There is a moment in the movie when Christina Ricci's character refers to something Hemingway once said.
Asked how people go bankrupt, Hemingway said, "Two ways: gradually, then suddenly."
And she likens it to depression. I have never thought of it that way. It sneaks up on you, and yet it bursts upon you in a morbid explosion of bleakness. Some days you wake up afraid you are going to die...but the worst are the days you wake up afraid you are going to live.
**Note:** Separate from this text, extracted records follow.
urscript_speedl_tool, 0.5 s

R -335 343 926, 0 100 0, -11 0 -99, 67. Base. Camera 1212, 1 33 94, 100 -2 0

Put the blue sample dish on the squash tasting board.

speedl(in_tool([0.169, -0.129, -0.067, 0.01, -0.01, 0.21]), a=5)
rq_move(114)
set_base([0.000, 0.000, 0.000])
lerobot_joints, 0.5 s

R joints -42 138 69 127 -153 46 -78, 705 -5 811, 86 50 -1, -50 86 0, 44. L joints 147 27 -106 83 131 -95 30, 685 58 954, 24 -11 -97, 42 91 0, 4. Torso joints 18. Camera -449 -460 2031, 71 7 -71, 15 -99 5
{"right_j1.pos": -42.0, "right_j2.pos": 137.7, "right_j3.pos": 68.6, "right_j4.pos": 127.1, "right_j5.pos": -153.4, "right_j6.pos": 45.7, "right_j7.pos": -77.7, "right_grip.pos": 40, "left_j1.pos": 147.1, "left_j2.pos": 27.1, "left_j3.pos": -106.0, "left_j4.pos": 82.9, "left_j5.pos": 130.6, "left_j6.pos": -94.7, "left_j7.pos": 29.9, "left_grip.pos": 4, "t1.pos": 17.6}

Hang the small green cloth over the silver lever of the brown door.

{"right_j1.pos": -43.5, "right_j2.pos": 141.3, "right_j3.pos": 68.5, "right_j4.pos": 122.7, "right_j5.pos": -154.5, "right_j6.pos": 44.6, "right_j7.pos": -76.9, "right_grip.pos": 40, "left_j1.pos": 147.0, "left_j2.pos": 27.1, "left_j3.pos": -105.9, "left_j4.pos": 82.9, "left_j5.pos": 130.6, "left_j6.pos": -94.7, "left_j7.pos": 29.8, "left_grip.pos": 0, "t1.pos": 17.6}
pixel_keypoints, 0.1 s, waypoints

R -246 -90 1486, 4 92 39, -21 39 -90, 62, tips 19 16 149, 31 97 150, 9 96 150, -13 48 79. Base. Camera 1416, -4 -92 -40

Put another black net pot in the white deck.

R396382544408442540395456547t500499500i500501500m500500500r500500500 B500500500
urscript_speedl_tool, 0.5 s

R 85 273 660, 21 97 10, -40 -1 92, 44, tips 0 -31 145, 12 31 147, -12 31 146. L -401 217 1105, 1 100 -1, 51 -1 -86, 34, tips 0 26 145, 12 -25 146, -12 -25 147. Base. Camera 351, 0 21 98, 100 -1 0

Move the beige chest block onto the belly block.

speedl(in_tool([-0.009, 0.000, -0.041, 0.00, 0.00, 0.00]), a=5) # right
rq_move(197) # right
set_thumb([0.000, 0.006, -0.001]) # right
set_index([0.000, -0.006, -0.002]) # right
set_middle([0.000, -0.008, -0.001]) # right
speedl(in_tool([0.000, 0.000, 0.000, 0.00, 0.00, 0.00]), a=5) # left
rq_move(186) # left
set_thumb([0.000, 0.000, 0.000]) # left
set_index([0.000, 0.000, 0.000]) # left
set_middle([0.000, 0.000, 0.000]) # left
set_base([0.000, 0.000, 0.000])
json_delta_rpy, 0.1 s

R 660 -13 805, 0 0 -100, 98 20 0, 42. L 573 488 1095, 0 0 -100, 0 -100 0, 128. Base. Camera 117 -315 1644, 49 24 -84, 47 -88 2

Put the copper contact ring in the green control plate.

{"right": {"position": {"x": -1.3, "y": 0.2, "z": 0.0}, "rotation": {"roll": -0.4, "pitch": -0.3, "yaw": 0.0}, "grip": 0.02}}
I am not going to be afraid to live.

3 Comments:

Blogger kinkyrhombus said...

i'm not a psychologist nor can i attest to being a doctor. i can't therefore comment on your state of mind or whether you choose to go back on meds or not. what i can say is that, the openness you've shown in sharing these hard experiences speaks of the courage you possess. i can only imagine what it must feel like to lose someone so close, but you have shown yourself to be strong enough to get through it. my best wishes to you.

3:03 AM  
Blogger Matt S. said...

Matty,
Just dod what you have to do to take care of yourself, if that means going on the meds, more power to you. You have to put yourself first. Joining in hugs with FB, so now we are having a group hug!

3:56 PM  
Blogger The Prynce said...

Hey, bro. Just found your site from where you'd posted a comment on some ignorant conservative's blog.

I love that movie. I'm sure I have some asshole friends that would do the typical and say 'the book is better' but in the book, you can't see Christina Ricci's tits. lol.

I have been on medication for my depression for a few years now after years without any treatment. Personally, I hate the way they make me feel. I can't be happy, I can't be sad. I can only be bland. I hated the feelings that came with my depression without medication, but I liked who I was a hell of a lot more.
And as of late, the medication hasn't been enough. I still find myself in very deep depressive episodes. I'd probably just stop but withdrawls on my current medication are HORRIBLE and I start to feel them if I'm a few hours late taking my pill. I went through withdrawls with Paxil and that was bad enough but I dunno if I can handle these.
Not only that but I have a 9 month old son and I love him to no end and I'm afraid of what may happen if I stop my medication and that he may be left without a daddy.

The end of the movie makes a valid point. People are getting anti-depressants these days because they're bored with life. My girlfriend's parents are both on anti-depressants and neither are depressed. Hell, they don't even understand depression. They actually fussed at my girlfriend for wanting help for her depression. That type of people bug me to the core.

Keep your head up, brother. I wish I had the strength and determination that you do. I have a friend like that who I strongly envy/admire. He can just sit there and talk things out to himself and basically talk himself out of a depressive state. He's gay, too (I'm guessing that you're gay from this post). Maybe it comes from the strength it takes to survive as a homosexual in America.